There were problems of resource leaking in Python 3.6, but as psycopg
3.1 is 3.7+ only, let's go for it!

psycopg/psycopg/_dns.py
psycopg/psycopg/connection_async.py
psycopg/psycopg/conninfo.py
tests/test_connection.py
tests/test_connection_async.py
tests/test_conninfo.py
tests/test_dns.py

index 710113843c82b474571be9e5dfcfd054799c5ebd..cab164012bb7bd59833df89d06e506596dee8050 100644 (file)
@@ -10,8 +10,6 @@ import re
 from random import randint
 from typing import Any, DefaultDict, Dict, List, NamedTuple, Optional, Sequence
 from typing import TYPE_CHECKING
-from functools import lru_cache
-from ipaddress import ip_address
 from collections import defaultdict
 
 try:
@@ -24,6 +22,7 @@ except ImportError:
     )
 
 from . import errors as e
+from .conninfo import is_ip_address
 
 if TYPE_CHECKING:
     from dns.rdtypes.IN.SRV import SRV
@@ -327,13 +326,3 @@ class Rfc2782Resolver:
                 del entries[i]
 
         return out
-
-
-@lru_cache()
-def is_ip_address(s: str) -> bool:
-    """Return True if the string represent a valid ip address."""
-    try:
-        ip_address(s)
-    except ValueError:
-        return False
-    return True
index 301ffac9ca76911d1a4000845a9cde9ca719d529..8c6571d0c4aa128a651118eb844ec7ef8f9bc36e 100644 (file)

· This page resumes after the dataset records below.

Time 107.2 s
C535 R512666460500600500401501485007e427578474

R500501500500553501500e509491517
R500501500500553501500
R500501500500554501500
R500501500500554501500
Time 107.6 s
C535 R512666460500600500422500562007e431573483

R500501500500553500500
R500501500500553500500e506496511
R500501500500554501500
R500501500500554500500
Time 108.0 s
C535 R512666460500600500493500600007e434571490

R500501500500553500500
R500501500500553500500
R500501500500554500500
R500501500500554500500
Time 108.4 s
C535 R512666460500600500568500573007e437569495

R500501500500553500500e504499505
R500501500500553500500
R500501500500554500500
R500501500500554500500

@@ -20,7 +20,7 @@ from ._tpc import Xid
 from .rows import Row, AsyncRowFactory, tuple_row, TupleRow, args_row
 from .adapt import AdaptersMap
 from ._enums import IsolationLevel
-from .conninfo import make_conninfo, conninfo_to_dict
+from .conninfo import make_conninfo, conninfo_to_dict, resolve_hostaddr_async
 from ._pipeline import AsyncPipeline
 from ._encodings import pgconn_encoding
 from .connection import BaseConnection, CursorRow, Notify
@@ -181,6 +181,9 @@ class AsyncConnection(BaseConnection[Row]):
         else:
             params["connect_timeout"] = None
 
+        # Resolve host addresses in non-blocking way
+        params = await resolve_hostaddr_async(params)
+
         return params
 
     async def close(self) -> None:
index 767952bca05d14761572dfdf9103b0513113349f..1bc85ad5cd213039f6694d2e2a4cdad60adb2ac7 100644 (file)

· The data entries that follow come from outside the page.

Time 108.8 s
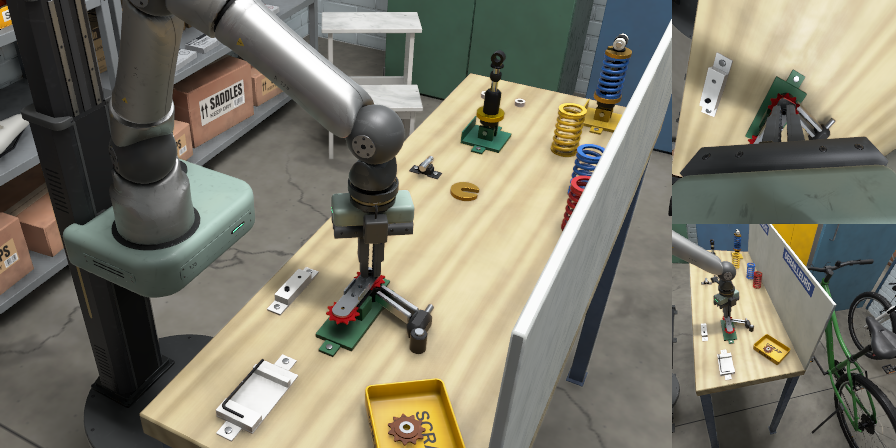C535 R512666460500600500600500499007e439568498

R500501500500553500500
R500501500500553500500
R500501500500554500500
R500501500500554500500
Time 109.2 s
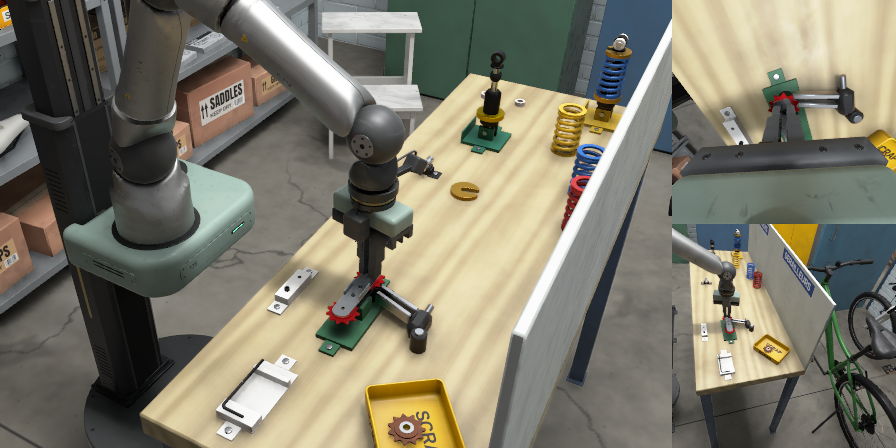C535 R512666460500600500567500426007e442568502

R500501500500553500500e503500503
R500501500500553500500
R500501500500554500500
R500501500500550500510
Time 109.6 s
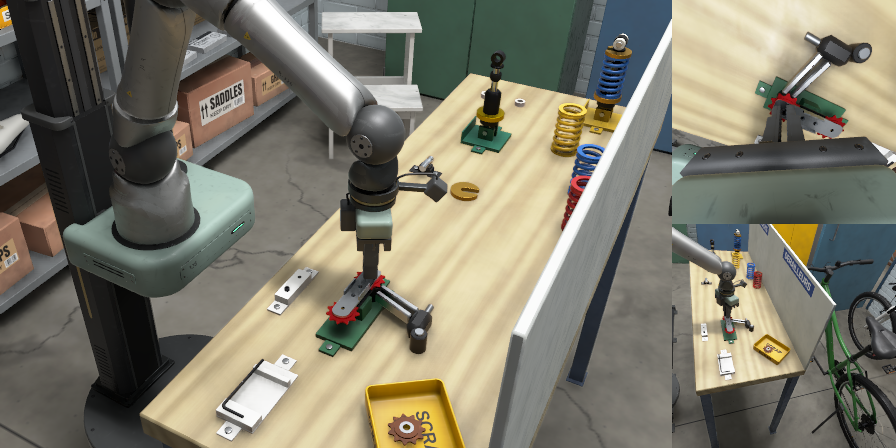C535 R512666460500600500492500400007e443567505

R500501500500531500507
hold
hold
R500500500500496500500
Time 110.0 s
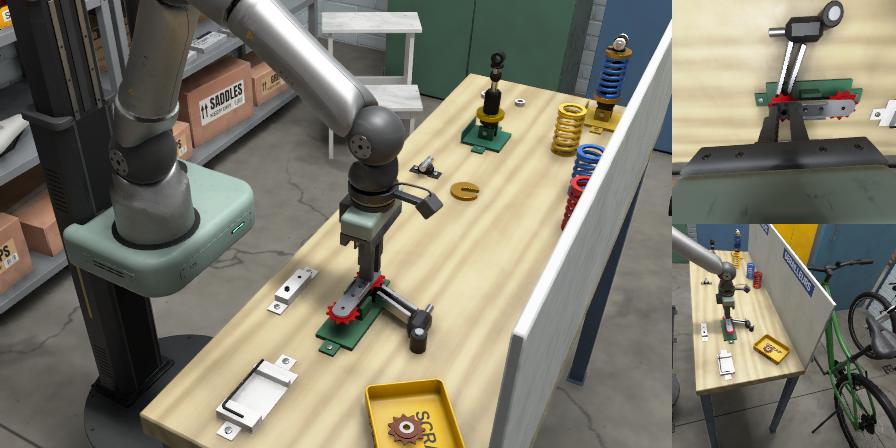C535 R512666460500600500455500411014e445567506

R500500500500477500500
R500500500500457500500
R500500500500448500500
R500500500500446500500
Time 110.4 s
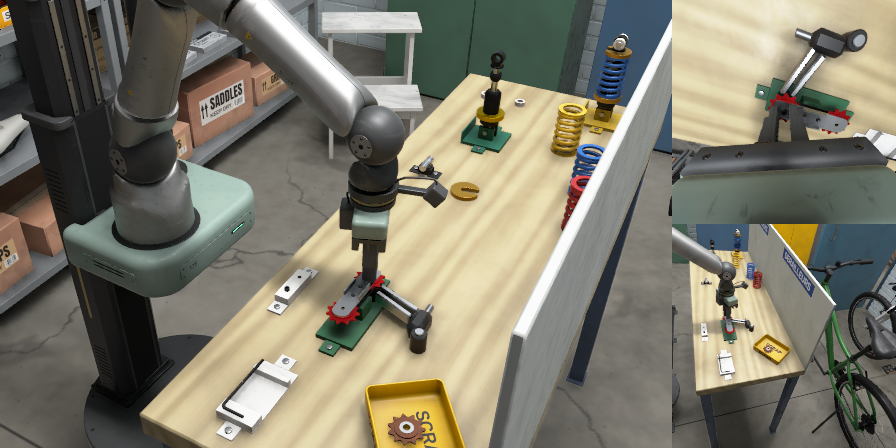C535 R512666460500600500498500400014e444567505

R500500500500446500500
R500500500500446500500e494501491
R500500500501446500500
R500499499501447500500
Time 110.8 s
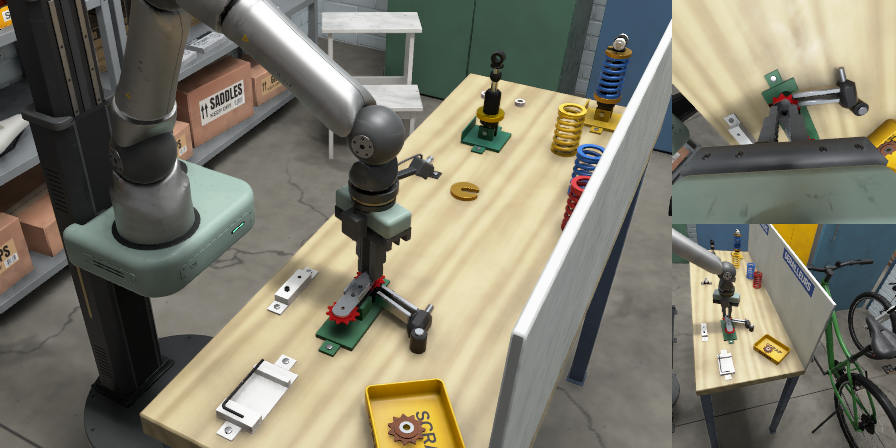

@@ -4,10 +4,15 @@ Functions to manipulate conninfo strings
 
 # Copyright (C) 2020 The Psycopg Team
 
+import os
 import re
+import socket
+import asyncio
 from typing import Any, Dict, List, Optional
 from pathlib import Path
 from datetime import tzinfo
+from functools import lru_cache
+from ipaddress import ip_address
 
 from . import pq
 from . import errors as e
@@ -263,3 +268,106 @@ class ConnectionInfo:
     def _get_pgconn_attr(self, name: str) -> str:
         value: bytes = getattr(self.pgconn, name)

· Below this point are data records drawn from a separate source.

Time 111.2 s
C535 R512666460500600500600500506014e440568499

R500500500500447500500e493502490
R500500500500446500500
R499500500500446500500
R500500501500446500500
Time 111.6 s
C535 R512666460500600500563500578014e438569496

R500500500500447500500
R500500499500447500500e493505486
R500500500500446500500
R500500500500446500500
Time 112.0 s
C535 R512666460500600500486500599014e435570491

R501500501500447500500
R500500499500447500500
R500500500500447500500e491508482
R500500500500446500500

         return value.decode(self.encoding)
+
+
+async def resolve_hostaddr_async(params: Dict[str, Any]) -> Dict[str, Any]:
+    """
+    Perform async DNS lookup of the hosts and return a new params dict.
+
+    :param params: The input parameters, for instance as returned by
+        `~psycopg.conninfo.conninfo_to_dict()`.
+
+    If a ``host`` param is present but not ``hostname``, resolve the host
+    addresses dynamically.
+
+    The function may change the input ``host``, ``hostname``, ``port`` to allow
+    connecting without further DNS lookups, eventually removing hosts that are
+    not resolved, keeping the lists of hosts and ports consistent.
+
+    Raise `~psycopg.OperationalError` if connection is not possible (e.g. no
+    host resolve, inconsistent lists length).
+    """
+    hostaddr_arg = params.get("hostaddr", os.environ.get("PGHOSTADDR", ""))
+    if hostaddr_arg:
+        # Already resolved
+        return params
+
+    host_arg: str = params.get("host", os.environ.get("PGHOST", ""))
+    if not host_arg:
+        # Nothing to resolve
+        return params
+
+    hosts_in = host_arg.split(",")
+    port_arg: str = str(params.get("port", os.environ.get("PGPORT", "")))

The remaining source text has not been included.